On 9/28/22 09:23, Sagi Grimberg wrote:
> When we delete a controller, we execute the following:
> 1. nvme_stop_ctrl() - stop some work elements that may be
> 	inflight or scheduled (specifically also .stop_ctrl
> 	which cancels ctrl error recovery work)
> 2. nvme_remove_namespaces() - which first flushes scan_work
> 	to avoid competing ns addition/removal
> 3. continue to teardown the controller
> 
> However, if err_work was scheduled to run in (1), it is designed to
> cancel any inflight I/O, particularly I/O that is originating from ns
> scan_work in (2), but because it is cancelled in .stop_ctrl(), we can
> prevent forward progress of (2) as ns scanning is blocking on I/O
> (that will never be cancelled).
> 
> The race is:
> 1. transport layer error observed -> err_work is scheduled
> 2. scan_work executes, discovers ns, generate I/O to it
> 3. nvme_ctop_ctrl() -> .stop_ctrl() -> cancel_work_sync(err_work)
>     - err_work never executed
> 4. nvme_remove_namespaces() -> flush_work(scan_work)
> --> deadlock, because scan_work is blocked on I/O that was supposed
> to be cancelled by err_work, but was cancelled before executing (see
> stack trace [1]).
> 
> Fix this by flushing err_work instead of cancelling it, to force it
> to execute and cancel all inflight I/O.
> 
> [1]:
> --
> Call Trace:
>   <TASK>
>   __schedule+0x390/0x910
>   ? scan_shadow_nodes+0x40/0x40
>   schedule+0x55/0xe0
>   io_schedule+0x16/0x40
>   do_read_cache_page+0x55d/0x850
>   ? __page_cache_alloc+0x90/0x90
>   read_cache_page+0x12/0x20
>   read_part_sector+0x3f/0x110
>   amiga_partition+0x3d/0x3e0
>   ? osf_partition+0x33/0x220
>   ? put_partition+0x90/0x90
>   bdev_disk_changed+0x1fe/0x4d0
>   blkdev_get_whole+0x7b/0x90
>   blkdev_get_by_dev+0xda/0x2d0
>   device_add_disk+0x356/0x3b0
>   nvme_mpath_set_live+0x13c/0x1a0 [nvme_core]

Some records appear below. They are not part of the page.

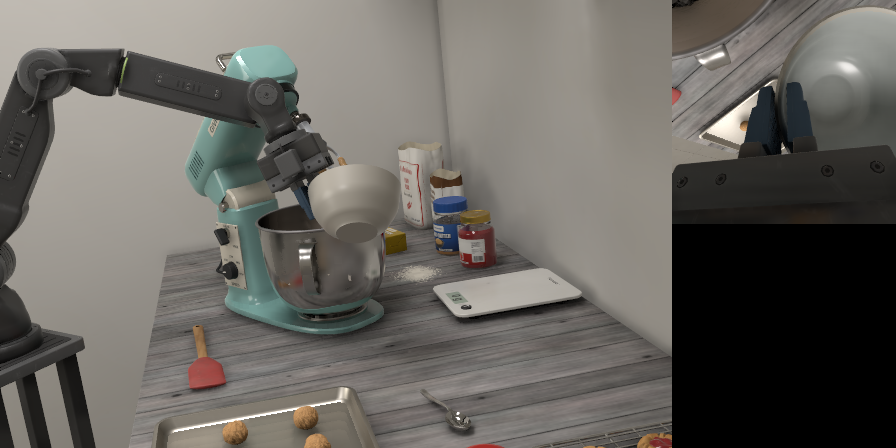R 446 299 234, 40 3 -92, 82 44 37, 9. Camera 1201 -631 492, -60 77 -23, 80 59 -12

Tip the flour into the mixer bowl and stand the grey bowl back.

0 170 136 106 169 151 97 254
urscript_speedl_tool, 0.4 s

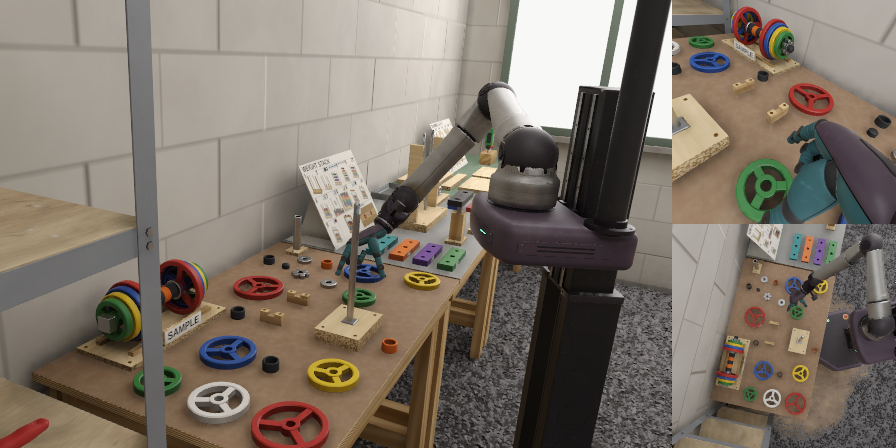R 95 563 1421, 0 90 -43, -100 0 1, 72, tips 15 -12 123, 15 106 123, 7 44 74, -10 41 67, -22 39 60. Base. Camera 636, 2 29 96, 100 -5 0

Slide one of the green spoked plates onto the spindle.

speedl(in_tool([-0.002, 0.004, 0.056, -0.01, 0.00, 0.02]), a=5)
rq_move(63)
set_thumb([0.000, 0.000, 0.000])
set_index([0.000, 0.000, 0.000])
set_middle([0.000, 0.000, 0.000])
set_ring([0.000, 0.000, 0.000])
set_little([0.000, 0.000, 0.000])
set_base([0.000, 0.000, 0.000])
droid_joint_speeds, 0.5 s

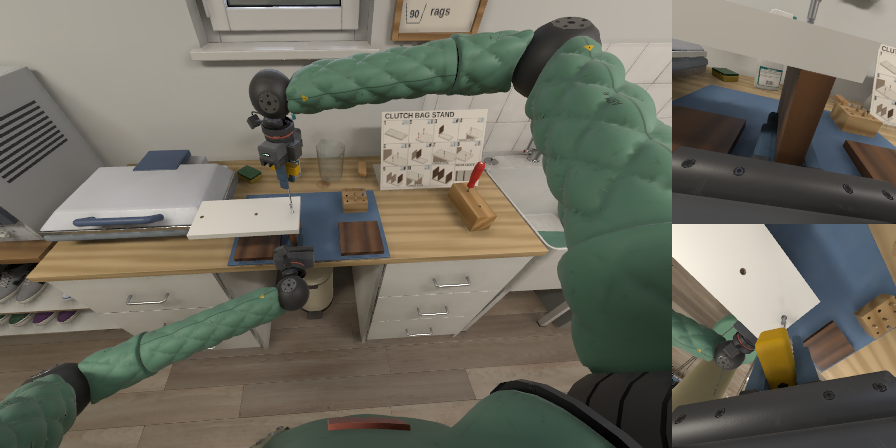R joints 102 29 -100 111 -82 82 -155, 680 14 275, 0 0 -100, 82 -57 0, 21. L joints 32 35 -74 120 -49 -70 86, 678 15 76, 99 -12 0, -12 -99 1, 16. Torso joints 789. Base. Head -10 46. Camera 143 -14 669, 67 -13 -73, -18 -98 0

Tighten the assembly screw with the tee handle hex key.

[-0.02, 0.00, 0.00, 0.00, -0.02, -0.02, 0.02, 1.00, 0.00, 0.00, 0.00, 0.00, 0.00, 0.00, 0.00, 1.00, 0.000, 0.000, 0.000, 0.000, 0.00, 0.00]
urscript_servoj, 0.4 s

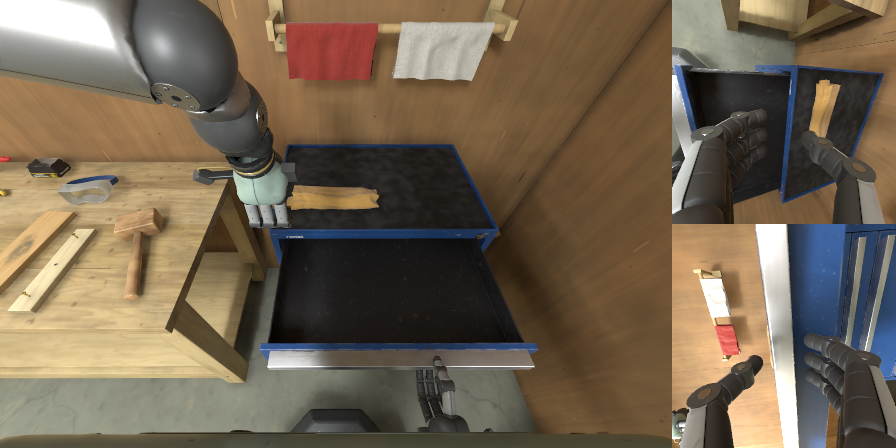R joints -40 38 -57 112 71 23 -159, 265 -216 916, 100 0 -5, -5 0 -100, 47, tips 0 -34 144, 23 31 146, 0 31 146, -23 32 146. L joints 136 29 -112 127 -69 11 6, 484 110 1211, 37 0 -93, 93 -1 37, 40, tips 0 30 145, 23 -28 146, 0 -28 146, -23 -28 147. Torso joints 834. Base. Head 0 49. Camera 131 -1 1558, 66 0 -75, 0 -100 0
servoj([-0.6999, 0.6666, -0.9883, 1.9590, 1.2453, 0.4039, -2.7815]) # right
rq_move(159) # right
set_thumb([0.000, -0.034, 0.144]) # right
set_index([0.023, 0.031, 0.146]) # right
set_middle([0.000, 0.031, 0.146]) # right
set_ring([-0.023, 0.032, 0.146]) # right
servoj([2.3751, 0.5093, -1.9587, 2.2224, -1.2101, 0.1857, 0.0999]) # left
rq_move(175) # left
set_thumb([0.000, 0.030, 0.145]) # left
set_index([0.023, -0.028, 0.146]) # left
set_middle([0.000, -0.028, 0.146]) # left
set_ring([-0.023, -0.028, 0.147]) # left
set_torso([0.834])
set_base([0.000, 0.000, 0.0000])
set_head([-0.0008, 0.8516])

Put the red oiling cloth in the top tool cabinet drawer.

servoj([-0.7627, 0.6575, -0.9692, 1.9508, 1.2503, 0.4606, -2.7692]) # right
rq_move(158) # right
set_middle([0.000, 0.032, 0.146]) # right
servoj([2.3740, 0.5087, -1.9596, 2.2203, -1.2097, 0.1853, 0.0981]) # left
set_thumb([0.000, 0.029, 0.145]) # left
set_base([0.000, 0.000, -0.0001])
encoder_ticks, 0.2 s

>   ? nvme_parse_ana_log+0xae/0x1a0 [nvme_core]
>   nvme_update_ns_ana_state+0x3a/0x40 [nvme_core]
>   nvme_mpath_add_disk+0x120/0x160 [nvme_core]
>   nvme_alloc_ns+0x594/0xa00 [nvme_core]
>   nvme_validate_or_alloc_ns+0xb9/0x1a0 [nvme_core]
>   ? __nvme_submit_sync_cmd+0x1d2/0x210 [nvme_core]
>   nvme_scan_work+0x281/0x410 [nvme_core]
>   process_one_work+0x1be/0x380
>   worker_thread+0x37/0x3b0
>   ? process_one_work+0x380/0x380
>   kthread+0x12d/0x150
>   ? set_kthread_struct+0x50/0x50
>   ret_from_fork+0x1f/0x30
>   </TASK>
> INFO: task nvme:6725 blocked for more than 491 seconds.
>        Not tainted 5.15.65-f0.el7.x86_64 #1
> "echo 0 > /proc/sys/kernel/hung_task_timeout_secs" disables this message.
> task:nvme            state:D
>   stack:    0 pid: 6725 ppid:  1761 flags:0x00004000
> Call Trace:
>   <TASK>
>   __schedule+0x390/0x910
>   ? sched_clock+0x9/0x10
>   schedule+0x55/0xe0
>   schedule_timeout+0x24b/0x2e0
>   ? try_to_wake_up+0x358/0x510
>   ? finish_task_switch+0x88/0x2c0
>   wait_for_completion+0xa5/0x110
>   __flush_work+0x144/0x210
>   ? worker_attach_to_pool+0xc0/0xc0
>   flush_work+0x10/0x20
>   nvme_remove_namespaces+0x41/0xf0 [nvme_core]
>   nvme_do_delete_ctrl+0x47/0x66 [nvme_core]
>   nvme_sysfs_delete.cold.96+0x8/0xd [nvme_core]
>   dev_attr_store+0x14/0x30
>   sysfs_kf_write+0x38/0x50
>   kernfs_fop_write_iter+0x146/0x1d0
>   new_sync_write+0x114/0x1b0
>   ? intel_pmu_handle_irq+0xe0/0x420
>   vfs_write+0x18d/0x270
>   ksys_write+0x61/0xe0
>   __x64_sys_write+0x1a/0x20
>   do_syscall_64+0x37/0x90
>   entry_SYSCALL_64_after_hwframe+0x61/0xcb
> --
> 
> Fixes: 3f2304f8c6d6 ("nvme-tcp: add NVMe over TCP host driver")
> Reported-by: Jonathan Nicklin <jnicklin@blockbridge.com>
> Signed-off-by: Sagi Grimberg <sagi@grimberg.me>

Jonathan, can I get your Tested-by tag on this?